Move stands to de-pattern your deer

Brad Carr learned to move hunting stands to alternate locations to avoid deer patterning him.

Do you really think it’s possible to accurately and consistently pattern a buck well enough to know when that whitetail is going to be where?

 

Well, it’s probably possible, and certainly some savvy woods-wise deer hunters have done it. However, I am more inclined to think that deer tend to pattern hunters better than we pattern them. It may be way past time to change your deer stand game plan.

 

The look-up syndrome

“Man, I just hate it when I get all settled into my tree stand, then out pops a deer and the first thing it does is stare right up at me,” said Brad Carr, a dentist from South Jackson. “I play the wind right, I coat myself with scent-killer spray, I wear rubber boots and sneak in quietly from the right direction. I ease quietly into the stand that I fixed for squeaks well ahead of the season. I put on camo cover gloves and sometimes I even wear a face mask.

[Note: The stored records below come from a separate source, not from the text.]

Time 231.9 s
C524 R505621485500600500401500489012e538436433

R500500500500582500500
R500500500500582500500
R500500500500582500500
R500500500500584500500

“What do I get for all that preparation? Busted, that’s what.”

When Brad asked me about my opinion on the situation, my first question was how many deer-hunting seasons had that ladder stand been propped up against the same tree?

In some cases, the property he hunts in Holmes County along the Big Black River has deer stands that have not been moved or shifted around to new spots for more than a decade.

It’s little wonder the local deer population had the hunters so well patterned. They knew exactly where every stand was located, and many of the deer just automatically visually inspected them every time they passed.

It just so happened that one time somebody was actually sitting in the stand.

When that deer high-tailed it out of there at the sight of Brad sitting in the stand, the noise and movement in the surrounding brush only confirmed to every other deer in the immediate area that something was wrong. Deer tend to remember alerts like that causing them to maintain their guard.

Furthermore, those bucks hiding back in the shadows are even better at patterning popular hunting stands and steering clear of them.

 

Turn the tide

It would seem just too simple a solution to start moving some stands around from places they have been sitting for years, but in fact that is the place to start.

The question is, though: Move them to where?

“When those suggestions got back to camp, we met and decided it was time to shift some stands to new locations,” said Andy Dulaney, Carr’s dental as well as hunting partner. “In some of those spots, our annual records of deer observations had really dropped off.

“Our plan was to move about a third of our 16 stand locations in rotation over three years. There was no magic to that course of action, but we wanted more time to assess new spots to locate the stands.

“This is when we started an open discussion around the campfire seeking suggestions for new stand locations. We needed to know from the hunting membership where they had been seeing new trails, new funnels, rub lines and areas with consistent scraping activity every season. Actually it proved pretty easy to find enough new spots to move the stands.

“We scheduled a work day and got some stands moved last season.

“Then the last thing we decided to do was block out a few other stands to allow them a whole season period to cool down. Basically we just tried to stay clear of those stands for a season to see if down the road it would make a difference in busting up the deer patterning us.

“Using our records from nearly a decade really helped to pick out stands that seemed to have been seeing a diminishing number of deer observations over the years. Our hope is by starting this deer-stand rotation plan in the next few years that the deer on our property will have less of a clue where hunters might be sitting on any particular day.”

Of course only time will tell if this works, but the plan is a viable approach to breaking up the cycle of deer patterning this club’s hunting stands.

The bottom line is this: If you have been hunting the same section of land for years and basically out of the same stands and locations, it is extremely likely that the deer on your place have you patterned and not the reverse. If your stand utilization is generally high throughout the season, it is even more probable that the deer have pegged every deer stand.

If your hunters are reporting seeing fewer deer from those stands virtually every season, it is high time for a change-up plan. It does not have to be a drastic realignment of every stand on the property. Pick out a few, move them around to some fresh areas and track the results. I’m betting deer will be seen that have never been seen before.